Hospital fees back on agenda

Hospital fees back on agenda

Fee paying in public hospitals is back in national discourse following recommendations by a special law commission on the back of decades-long cost-sharing debate.

But local health experts have said the proposed amendments to Malawi’s Public Health Act announced in Lilongwe on Wednesday could disenfranchise the poor from public health services.

The recommendations by the Special Law Commission on the Review of the Public Health Act include introducing nominal fees in public hospitals, establishing a health emergency fund and a scheme to regulate chemical trials.

But some health economists fear that the off-pocket payments for healthcare would hurt the poor who may either avoid seeking medical assistance or slide into ultra poverty as a result of crippling healthcare bills.

Commission members during the press briefing yesterday

Jobiba Chinkhumba, a lecturer in the  Health Economics and Policy Unit of Kamuzu College of Health Sciences (Kuhes) said in an interview yesterday that when the suggestions are taken to Parliament, lawmakers should consider the country’s poor majority who have little capacity to pay.

He said: “Mechanisms should be put in place to exempt and cushion vulnerable groups in our society to ensure the poor still have access to healthcare whenever they need it.

“More importantly, this policy should be closely monitored for early detection of unintended consequences.”

The commission,  led by Supreme Court Judge Dingiswayo Madise, recommends the nominal fees to address financial challenges haunting the public health sector. It further proposes that all workers in gainful employment should have a health insurance.

 “The commission finds it imperative that beneficiaries should contribute to the financing of health services either through health insurance or out of pocket payments,” the commission’s report reads in part.

However, the commissioners propose that the nominal fees should not be charged on “public health services of national interest” such as immunisation, family planning, antenatal and emergency treatment, including accidents.

In a separate interview, health economist Dominic Nkhoma said getting everyone with the capacity to pay to contribute to health financing is crucial to self-reliance. However, he said it may not be easy to identify and isolate the poor to protect them from paying.

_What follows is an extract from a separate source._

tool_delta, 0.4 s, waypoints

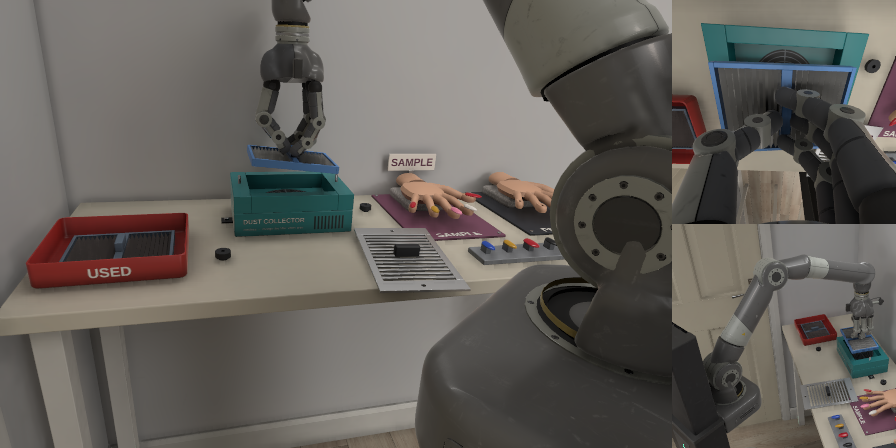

Nkhoma urged legislators and policymakers to come up with feasible factors for distinguishing exempted patients consistent with national and global best practices.

These include Universal Health Coverage, which requires everyone to get quality healthcare close to where they live without suffering hardships, including financial burdens.

Nkhoma argued:  “A key consideration should be that the reform does not promote out-of-pocket payments at the point [of entry] and that the system does not create barriers to access for the poor.

“This will require determining a road roadmap for the short, medium and long-term, including capacity building and institutional arrangements for effective implementation.”

The commission also proposed strict regulation of clinical trials involving medicines and other pharmaceutical products, making registration of all studies by the Pharmacy and Medicine Regulatory Authority as well as accreditation of researchers and audits of research ethics mandatory.

But Malawi Health Equity Network executive director George Jobe, while applauding the reform on clinical trials, said in an interview yesterday that he expects the authority to bring sanity to the biomedical research.

“This will stop the abuse of Malawians through participation in trials that are not thoroughly regulated.

“I think the law should demand further that Malawi should be given free drugs or any medical products approved after a trial its citizens participated in,” Jobe said.

He, however, opposed proposals for nominal healthcare fees at access point, saying they may further impoverish patients who have to choose between buying basics and seeking medical help.

He urged government to remain open for further feedback.

During the release of the report, Deputy Minister of Health Enoch Phale said the recommendation on fees is in line with the ministry’s plan health financing plans.